QUESTIONS AND ANSWERS
 
Question 1502

Why is it easy to stay on a bike while moving, but impossible once it stops? - AS, Switzerland
A bicycle is my favorite example of a dynamically stable object. Although the bicycle is unstable at rest (statically unstable), it is wonderfully stable when moving forward (dynamically stable). To understand this distinction, let's start with the bicycle motionless and then start moving forward.

At rest, the bicycle is unstable because it has no base of support. A base of support is the polygon formed by an object's contact points with the ground. For example, a table has a square or rectangular base of support defined by its four legs as they touch the floor. As long as an object's center of gravity (the effective location of its weight) is above this base of support, the object is statically stable. That stability has to do with the object's increasing potential (stored) energy as it tips-tipping a statically stable object raises its center of gravity and gravitational potential energy, so that it naturally accelerates back toward its upright position. Since a bicycle has only two contact points with the ground, the base of support is a line segment and the bicycle can't have static stability.

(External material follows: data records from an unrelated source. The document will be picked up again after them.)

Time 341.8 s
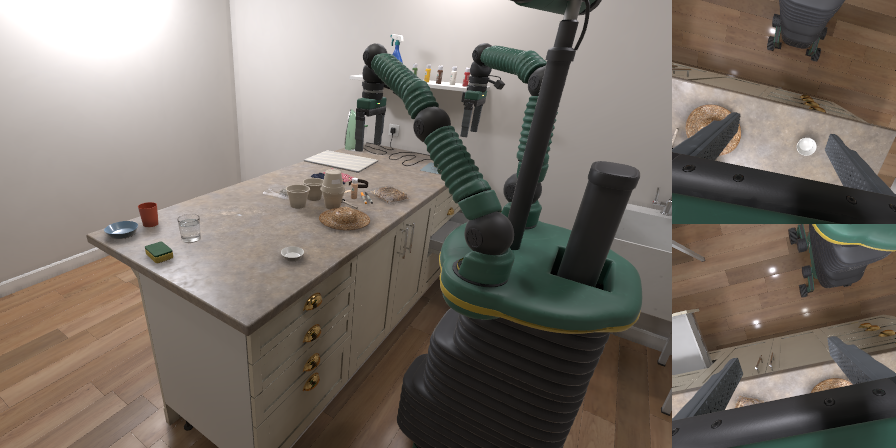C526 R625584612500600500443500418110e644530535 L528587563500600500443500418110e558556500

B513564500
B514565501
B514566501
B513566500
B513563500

But when the bicycle is heading forward, it automatically steers its wheels underneath its center of gravity. Just as you can balance a broom on you hand if you keep moving your hand under the broom's center of gravity, a bicycle can balance if it keeps moving its wheels under its center of gravity. This automatic steering has to do with two effects: gyroscopic precession and bending of the bicycle about its steering axis.

In the gyroscopic precession steering, the spinning wheel behaves as a gyroscope. It has angular momentum, a conserved quantity of motion associated with spinning, and this angular momentum points toward the left (a convention that you can understand by pointing the curved fingers of your right hand around in the direction of the tire's motion; your thumb will then point to the left). When the bicycle begins to lean to one side, for example to the left, the ground begins to twist the front wheel. Since the ground pushes upward on the bottom of that wheel, it tends to twist the wheel counter-clockwise according to the rider. This twist or torque points toward the rear of the bicycle (again, when the fingers of your right hand arc around counterclockwise, your thumb will point toward the rear). When a rearward torque is exerted on an object with a leftward angular momentum, that angular momentum drifts toward the left-rear. In this case, the bicycle wheel steers toward the left. While I know that this argument is difficult to follow, since angular effects like precession challenge even first-year physics graduate students, but the basic result is simple: the forward moving bicycle steers in the direction that it leans and naturally drives under its own center of gravity. You can see this effect by rolling a coin forward on a hard surface: it will automatically balance itself by driving under its center of gravity.

In the bending effect, the leaning bicycle flexes about its steering axis. If you tip a stationary bicycle to the left, you see this effect: the bicycle will steer toward the left. That steering is the result of the bicycle's natural tendency to lower its gravitational potential energy by any means possible. Bending is one such means. Again, the bicycle steers so as to drive under its own center of gravity.

These two automatic steering effects work together to make a forward moving bicycle surprisingly stable. Children's bicycles are designed to be especially stable in motion (for obvious reasons) and one consequence is that children quickly discover that they can ride without hands. Adult bicycles are made less stable because excessive stability makes it hard to steer the bicycle.